Things to know about REIT funds while investing | Fusion - WeRIndia

Things to know about REIT funds while investing

Things to know about REIT funds while investing

REITs means Real Estate Investment Trusts. They enable people to invest in these funds to yield a good return. They are regulated by the Securities and Exchange Board of India (SEBI).

REITs operate real estate-related assets like apartments, resorts, buildings, shopping malls, hotels, warehouses etc.

Real estate companies develop properties to resell. But, REITs develop properties to operate them. Thus, they maintain these properties in their investment portfolio. People can invest in these funds and earn a share of the income generated through these properties.

There are different types of REITs mentioned below: Equity REITs, mortgage REITs, public non-listed REITs and private REITs.


Many REITs are registered with the SEC and traded publicly on the stock exchange. But, private REITs are exempt from registration with the SEC. They are not traded publicly.

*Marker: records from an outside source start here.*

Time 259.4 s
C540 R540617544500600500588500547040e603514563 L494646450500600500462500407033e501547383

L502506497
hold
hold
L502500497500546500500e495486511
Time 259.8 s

There are many benefits of investing in REIT funds. At the same time, certain risks are also associated with them. Know about them before investing in REIT funds.

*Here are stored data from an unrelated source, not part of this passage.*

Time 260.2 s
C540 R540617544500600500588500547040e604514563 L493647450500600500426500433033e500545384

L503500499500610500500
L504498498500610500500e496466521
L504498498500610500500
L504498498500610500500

Here are the benefits of REIT funds:

  • The earnings from REIT funds are in the form of dividends. So, they assure a higher income. That means investing in REIT funds has high earning potential and high liquidity.
  • Many of these assets are long-term. So, they offer continuous income.
  • You can start investing with minimal investment. You can start investing even with ₹10,000.
  • They are tax efficient as the government gave them pass-through status.
  • Investing in REIT funds means an opportunity to buy a real estate property without any complications. In addition, they are cheaper.
  • They also help diversify your investment portfolio and the risk.

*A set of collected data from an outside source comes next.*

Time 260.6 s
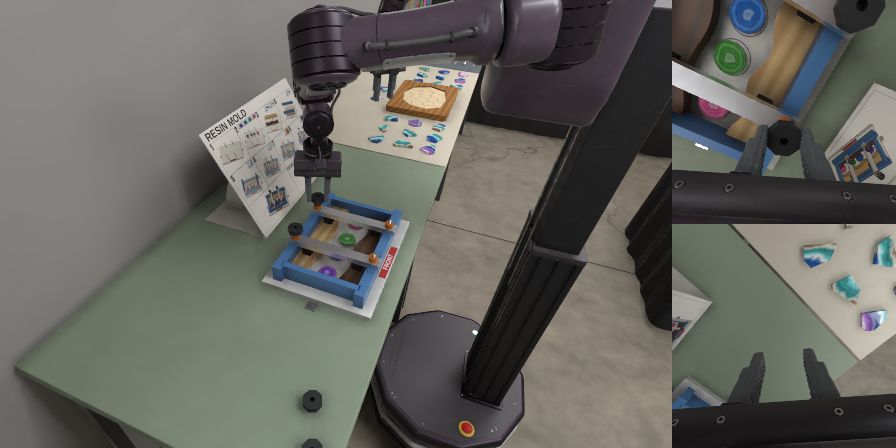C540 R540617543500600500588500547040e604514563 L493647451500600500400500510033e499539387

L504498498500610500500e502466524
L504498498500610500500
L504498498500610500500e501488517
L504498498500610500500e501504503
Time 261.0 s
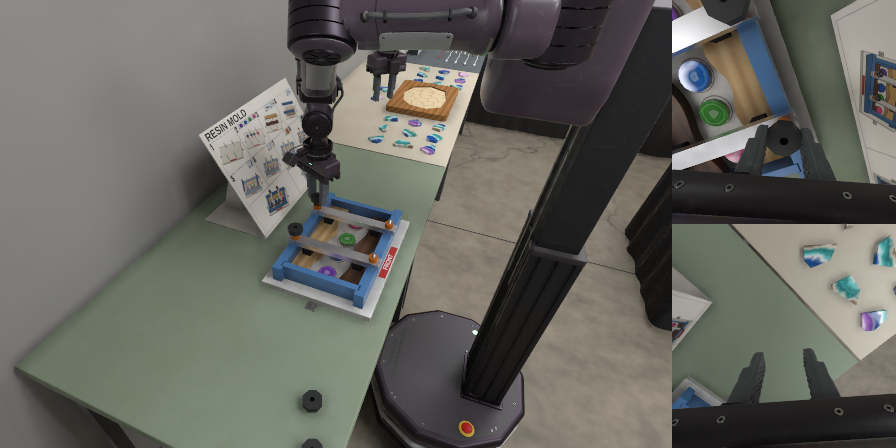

The following risks and challenges are associated with REIT funds:

  • They have high management fees as well as transaction fees.
  • They are vulnerable to changes in the real-estate sector. Hence, investors should carefully consider various factors like location, the real estate market, its trends over time, etc., before investing.
  • Though they are tax effective, shareholders have to pay taxes on the dividends. Besides, any applicable capital gains have to be paid by them.
  • Investors should be extra cautious while investing in REIT assets that are not registered with the SEC.
  • In India, real estate is regulated at the state level. There is no national policy for its regulation, which is a major challenge.